As before, the rasterlib makes only partial use of the generic compression
methods: no compression and RLE is handled by the rasterlib internally,
and RLE is not supported for fp maps. Creating uncompressed raster maps
has been and should be only possible with `Rast_open_new_uncompressed()`.

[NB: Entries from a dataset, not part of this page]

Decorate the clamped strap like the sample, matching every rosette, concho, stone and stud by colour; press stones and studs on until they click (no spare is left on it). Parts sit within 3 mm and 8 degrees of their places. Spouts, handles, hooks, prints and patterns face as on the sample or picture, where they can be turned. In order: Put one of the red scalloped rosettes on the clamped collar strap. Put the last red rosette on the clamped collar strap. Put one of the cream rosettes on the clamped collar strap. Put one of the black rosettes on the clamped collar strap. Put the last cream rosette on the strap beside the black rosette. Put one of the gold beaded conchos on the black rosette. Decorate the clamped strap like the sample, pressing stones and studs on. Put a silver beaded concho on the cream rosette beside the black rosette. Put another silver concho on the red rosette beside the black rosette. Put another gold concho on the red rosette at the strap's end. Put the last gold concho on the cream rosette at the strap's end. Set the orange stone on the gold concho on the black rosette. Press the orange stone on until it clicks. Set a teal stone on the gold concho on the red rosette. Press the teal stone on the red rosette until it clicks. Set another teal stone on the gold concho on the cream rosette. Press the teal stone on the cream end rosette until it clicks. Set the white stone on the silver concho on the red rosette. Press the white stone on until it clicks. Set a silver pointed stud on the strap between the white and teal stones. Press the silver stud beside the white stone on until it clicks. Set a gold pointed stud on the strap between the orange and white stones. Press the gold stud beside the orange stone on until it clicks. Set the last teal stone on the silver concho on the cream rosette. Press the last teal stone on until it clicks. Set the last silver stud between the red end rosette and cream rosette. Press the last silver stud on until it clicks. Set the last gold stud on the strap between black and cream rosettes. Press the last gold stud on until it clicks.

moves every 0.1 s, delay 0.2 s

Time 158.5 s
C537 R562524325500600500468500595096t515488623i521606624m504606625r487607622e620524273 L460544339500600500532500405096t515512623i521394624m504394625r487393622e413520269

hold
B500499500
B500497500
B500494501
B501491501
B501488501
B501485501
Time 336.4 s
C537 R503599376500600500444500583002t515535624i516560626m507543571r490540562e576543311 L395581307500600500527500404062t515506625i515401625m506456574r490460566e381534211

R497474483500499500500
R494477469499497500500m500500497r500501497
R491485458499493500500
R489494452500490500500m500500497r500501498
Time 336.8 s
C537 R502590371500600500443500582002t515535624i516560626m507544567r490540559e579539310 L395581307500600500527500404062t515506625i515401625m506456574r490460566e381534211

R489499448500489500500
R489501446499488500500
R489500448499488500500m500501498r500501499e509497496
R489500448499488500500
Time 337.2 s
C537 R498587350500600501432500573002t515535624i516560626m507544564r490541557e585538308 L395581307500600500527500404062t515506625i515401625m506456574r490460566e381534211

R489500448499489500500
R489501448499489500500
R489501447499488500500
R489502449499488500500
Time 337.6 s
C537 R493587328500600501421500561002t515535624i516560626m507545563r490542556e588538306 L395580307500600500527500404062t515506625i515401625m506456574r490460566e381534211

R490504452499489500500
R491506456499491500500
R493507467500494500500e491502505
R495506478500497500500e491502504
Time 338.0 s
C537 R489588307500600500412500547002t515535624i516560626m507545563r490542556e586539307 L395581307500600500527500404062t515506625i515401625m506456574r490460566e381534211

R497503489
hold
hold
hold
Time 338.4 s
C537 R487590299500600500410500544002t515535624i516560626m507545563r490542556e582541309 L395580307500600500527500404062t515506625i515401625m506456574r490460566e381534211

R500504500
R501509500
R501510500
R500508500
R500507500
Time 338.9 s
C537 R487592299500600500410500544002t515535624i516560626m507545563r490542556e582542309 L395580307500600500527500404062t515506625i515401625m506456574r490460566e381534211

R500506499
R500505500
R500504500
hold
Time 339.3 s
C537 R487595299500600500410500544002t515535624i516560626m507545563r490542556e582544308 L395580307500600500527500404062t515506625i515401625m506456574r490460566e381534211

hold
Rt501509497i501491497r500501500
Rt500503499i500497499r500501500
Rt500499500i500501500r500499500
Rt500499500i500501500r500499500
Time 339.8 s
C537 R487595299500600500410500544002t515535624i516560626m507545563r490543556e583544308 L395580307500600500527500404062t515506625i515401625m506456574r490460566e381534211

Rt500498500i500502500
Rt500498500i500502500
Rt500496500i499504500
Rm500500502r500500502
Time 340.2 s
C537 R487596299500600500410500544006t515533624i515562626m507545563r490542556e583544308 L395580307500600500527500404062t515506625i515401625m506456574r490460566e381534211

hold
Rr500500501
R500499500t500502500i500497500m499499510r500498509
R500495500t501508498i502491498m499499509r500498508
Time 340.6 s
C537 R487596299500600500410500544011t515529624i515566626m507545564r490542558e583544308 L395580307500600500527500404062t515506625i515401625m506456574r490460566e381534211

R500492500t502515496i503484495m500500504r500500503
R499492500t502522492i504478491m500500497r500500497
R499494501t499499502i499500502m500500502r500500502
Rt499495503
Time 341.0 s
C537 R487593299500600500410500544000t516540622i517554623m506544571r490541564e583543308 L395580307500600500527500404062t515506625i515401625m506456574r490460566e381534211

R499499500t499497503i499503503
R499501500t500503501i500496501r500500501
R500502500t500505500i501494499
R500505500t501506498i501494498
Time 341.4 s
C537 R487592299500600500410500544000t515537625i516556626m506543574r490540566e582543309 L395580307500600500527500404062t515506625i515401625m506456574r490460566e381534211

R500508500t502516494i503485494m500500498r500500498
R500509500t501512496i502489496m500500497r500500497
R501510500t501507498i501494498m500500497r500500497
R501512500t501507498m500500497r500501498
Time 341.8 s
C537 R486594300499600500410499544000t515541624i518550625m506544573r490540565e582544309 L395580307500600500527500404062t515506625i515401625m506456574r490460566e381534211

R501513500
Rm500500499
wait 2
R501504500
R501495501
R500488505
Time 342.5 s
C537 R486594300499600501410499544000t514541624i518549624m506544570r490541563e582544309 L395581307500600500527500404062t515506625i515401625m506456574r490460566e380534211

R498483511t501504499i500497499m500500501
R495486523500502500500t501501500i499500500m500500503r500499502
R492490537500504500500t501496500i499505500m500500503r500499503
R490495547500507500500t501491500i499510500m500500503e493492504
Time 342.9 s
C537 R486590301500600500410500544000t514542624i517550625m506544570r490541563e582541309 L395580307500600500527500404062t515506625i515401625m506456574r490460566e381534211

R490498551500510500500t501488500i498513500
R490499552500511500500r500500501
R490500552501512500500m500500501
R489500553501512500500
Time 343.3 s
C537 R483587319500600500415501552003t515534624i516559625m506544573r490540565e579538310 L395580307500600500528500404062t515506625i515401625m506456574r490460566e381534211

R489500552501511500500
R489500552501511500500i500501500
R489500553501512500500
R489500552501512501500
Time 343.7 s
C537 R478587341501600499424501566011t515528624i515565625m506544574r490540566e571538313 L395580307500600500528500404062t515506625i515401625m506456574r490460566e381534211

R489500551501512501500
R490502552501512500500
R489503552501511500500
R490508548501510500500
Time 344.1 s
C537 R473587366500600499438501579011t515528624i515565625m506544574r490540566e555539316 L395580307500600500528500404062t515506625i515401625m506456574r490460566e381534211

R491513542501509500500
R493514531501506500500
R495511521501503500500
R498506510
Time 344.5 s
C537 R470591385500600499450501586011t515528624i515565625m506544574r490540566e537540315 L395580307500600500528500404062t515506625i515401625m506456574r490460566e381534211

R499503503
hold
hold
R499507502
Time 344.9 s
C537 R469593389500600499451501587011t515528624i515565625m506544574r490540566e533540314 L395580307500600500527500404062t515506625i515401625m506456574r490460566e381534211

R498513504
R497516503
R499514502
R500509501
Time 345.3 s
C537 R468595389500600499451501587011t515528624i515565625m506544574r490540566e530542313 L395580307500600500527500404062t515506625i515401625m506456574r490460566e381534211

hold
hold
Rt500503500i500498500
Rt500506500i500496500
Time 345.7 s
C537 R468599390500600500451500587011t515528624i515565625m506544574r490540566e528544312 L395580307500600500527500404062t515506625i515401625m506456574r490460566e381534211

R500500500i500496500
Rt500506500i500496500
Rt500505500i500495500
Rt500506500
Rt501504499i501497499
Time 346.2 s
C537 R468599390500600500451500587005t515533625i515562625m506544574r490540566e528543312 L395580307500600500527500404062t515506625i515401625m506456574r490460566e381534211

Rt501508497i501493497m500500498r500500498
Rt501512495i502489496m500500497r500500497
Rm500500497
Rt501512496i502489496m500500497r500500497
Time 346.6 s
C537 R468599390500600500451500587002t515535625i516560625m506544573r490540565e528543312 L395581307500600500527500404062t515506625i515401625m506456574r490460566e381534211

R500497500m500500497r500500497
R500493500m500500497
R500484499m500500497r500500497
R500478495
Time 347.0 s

That means that the behaviour of the rasterlib with using
GRASS_COMPRESSOR=NONE needs to be defined: really use no compression or
use default compression instead? Using GRASS_COMPRESSOR=RLE affects only
new CELL maps. For fp maps, compression_type = 1 (RLE) is as before
interpreted as ZLIB compression.
If you want to know the original amount of data passed to any compressor,
you need to use
{{{
GRASS_COMPRESSOR=ZLIB
GRASS_ZLIB_LEVEL=0
}}}
ZLIB level = 0 tells ZLIB to copy the data as is from source to
destination. With CELL maps, the rasterlib will then still trim high zero
bytes with trim_bytes() which can already reduce the data size
considerably, but ZLIB will not compress the data.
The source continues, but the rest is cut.